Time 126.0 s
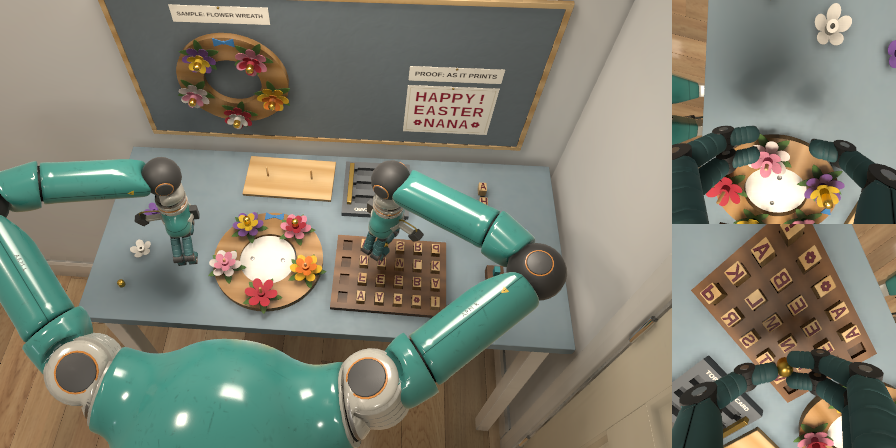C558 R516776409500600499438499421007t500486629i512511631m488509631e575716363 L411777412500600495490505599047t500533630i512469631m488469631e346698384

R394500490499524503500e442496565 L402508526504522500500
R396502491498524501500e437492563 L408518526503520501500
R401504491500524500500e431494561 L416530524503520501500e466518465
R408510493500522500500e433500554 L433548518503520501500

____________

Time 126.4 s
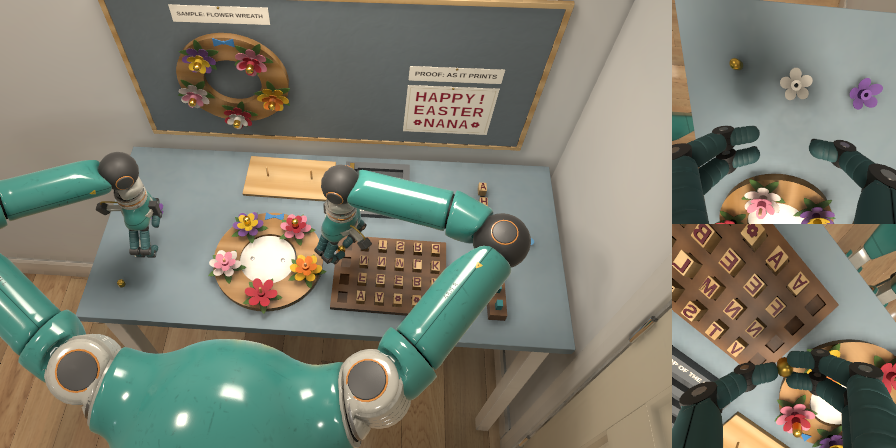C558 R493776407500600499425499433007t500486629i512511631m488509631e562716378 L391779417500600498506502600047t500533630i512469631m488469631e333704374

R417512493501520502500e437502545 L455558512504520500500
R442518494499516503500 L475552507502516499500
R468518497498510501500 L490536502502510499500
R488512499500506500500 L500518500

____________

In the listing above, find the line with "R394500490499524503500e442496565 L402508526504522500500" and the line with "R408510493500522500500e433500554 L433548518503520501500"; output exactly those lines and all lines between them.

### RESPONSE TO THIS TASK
R394500490499524503500e442496565 L402508526504522500500
R396502491498524501500e437492563 L408518526503520501500
R401504491500524500500e431494561 L416530524503520501500e466518465
R408510493500522500500e433500554 L433548518503520501500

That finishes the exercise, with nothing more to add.